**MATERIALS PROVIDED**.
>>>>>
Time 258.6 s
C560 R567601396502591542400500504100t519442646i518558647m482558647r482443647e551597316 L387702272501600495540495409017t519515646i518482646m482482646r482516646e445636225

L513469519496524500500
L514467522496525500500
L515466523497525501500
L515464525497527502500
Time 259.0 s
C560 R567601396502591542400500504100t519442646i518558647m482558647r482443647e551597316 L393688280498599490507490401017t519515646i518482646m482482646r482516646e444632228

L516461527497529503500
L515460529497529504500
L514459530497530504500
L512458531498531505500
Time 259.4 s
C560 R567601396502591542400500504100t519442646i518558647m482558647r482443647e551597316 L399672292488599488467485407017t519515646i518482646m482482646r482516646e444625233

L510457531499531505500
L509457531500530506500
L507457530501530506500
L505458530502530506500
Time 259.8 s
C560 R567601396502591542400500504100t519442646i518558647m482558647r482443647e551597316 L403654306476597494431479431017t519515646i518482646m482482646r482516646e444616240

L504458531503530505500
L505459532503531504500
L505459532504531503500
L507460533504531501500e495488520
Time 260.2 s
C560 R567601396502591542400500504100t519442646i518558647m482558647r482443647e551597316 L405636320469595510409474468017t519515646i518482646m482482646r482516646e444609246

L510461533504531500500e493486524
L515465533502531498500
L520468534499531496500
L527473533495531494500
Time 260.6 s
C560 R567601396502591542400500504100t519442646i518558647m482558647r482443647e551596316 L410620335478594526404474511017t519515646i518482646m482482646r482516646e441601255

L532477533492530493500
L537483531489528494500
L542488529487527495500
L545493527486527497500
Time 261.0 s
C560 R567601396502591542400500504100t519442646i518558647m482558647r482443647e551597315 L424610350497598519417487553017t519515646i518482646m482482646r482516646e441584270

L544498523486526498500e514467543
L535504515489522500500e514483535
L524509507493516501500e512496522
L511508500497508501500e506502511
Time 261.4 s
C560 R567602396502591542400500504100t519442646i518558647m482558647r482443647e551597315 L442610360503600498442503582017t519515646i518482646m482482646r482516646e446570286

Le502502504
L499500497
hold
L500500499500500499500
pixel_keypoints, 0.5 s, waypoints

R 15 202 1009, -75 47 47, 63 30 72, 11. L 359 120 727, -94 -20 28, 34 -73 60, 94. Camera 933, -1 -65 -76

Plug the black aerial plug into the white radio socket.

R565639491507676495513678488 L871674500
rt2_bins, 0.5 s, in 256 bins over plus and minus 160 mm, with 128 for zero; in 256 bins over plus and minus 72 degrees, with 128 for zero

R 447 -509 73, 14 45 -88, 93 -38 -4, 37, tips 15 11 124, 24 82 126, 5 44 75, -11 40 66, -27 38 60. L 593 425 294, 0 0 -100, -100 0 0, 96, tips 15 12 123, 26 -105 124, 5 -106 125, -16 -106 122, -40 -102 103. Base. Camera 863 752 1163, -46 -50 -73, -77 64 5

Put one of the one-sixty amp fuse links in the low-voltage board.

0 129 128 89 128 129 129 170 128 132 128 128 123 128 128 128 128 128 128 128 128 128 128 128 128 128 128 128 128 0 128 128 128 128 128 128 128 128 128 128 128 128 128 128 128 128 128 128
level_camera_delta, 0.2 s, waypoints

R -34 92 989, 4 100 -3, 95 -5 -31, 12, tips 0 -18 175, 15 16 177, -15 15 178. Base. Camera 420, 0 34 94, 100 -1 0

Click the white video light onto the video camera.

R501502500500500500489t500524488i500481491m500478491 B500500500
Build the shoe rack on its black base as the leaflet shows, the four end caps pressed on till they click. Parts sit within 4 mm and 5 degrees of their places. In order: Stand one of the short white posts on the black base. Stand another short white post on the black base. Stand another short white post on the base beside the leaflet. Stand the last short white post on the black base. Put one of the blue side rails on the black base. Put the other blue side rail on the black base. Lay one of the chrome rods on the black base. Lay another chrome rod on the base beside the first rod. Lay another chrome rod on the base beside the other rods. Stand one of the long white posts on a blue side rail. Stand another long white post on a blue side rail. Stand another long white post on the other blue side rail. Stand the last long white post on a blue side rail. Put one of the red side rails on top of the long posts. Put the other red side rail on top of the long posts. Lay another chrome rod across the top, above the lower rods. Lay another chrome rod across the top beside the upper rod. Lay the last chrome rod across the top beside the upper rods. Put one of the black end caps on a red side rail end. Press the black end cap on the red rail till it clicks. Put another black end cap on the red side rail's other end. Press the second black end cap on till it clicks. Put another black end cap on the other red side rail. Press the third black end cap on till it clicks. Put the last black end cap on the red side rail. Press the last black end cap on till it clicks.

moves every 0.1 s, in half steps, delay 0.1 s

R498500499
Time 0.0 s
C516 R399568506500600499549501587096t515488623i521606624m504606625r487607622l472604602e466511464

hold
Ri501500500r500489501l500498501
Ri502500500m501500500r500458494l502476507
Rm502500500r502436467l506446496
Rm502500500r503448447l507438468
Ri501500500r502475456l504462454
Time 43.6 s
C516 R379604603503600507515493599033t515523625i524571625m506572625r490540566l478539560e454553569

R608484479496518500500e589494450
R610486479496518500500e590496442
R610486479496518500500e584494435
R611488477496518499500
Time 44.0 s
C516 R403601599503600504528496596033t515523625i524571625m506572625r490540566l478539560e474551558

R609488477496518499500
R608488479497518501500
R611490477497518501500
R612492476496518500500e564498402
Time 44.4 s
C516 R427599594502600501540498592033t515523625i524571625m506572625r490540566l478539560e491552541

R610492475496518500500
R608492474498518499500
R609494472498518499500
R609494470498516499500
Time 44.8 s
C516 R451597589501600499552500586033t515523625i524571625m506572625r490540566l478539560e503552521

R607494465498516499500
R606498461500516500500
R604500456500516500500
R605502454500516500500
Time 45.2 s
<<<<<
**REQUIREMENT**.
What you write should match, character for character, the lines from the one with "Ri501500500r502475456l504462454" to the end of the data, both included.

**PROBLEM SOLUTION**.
Ri501500500r502475456l504462454
Time 43.6 s
C516 R379604603503600507515493599033t515523625i524571625m506572625r490540566l478539560e454553569

R608484479496518500500e589494450
R610486479496518500500e590496442
R610486479496518500500e584494435
R611488477496518499500
Time 44.0 s
C516 R403601599503600504528496596033t515523625i524571625m506572625r490540566l478539560e474551558

R609488477496518499500
R608488479497518501500
R611490477497518501500
R612492476496518500500e564498402
Time 44.4 s
C516 R427599594502600501540498592033t515523625i524571625m506572625r490540566l478539560e491552541

R610492475496518500500
R608492474498518499500
R609494472498518499500
R609494470498516499500
Time 44.8 s
C516 R451597589501600499552500586033t515523625i524571625m506572625r490540566l478539560e503552521

R607494465498516499500
R606498461500516500500
R604500456500516500500
R605502454500516500500
Time 45.2 s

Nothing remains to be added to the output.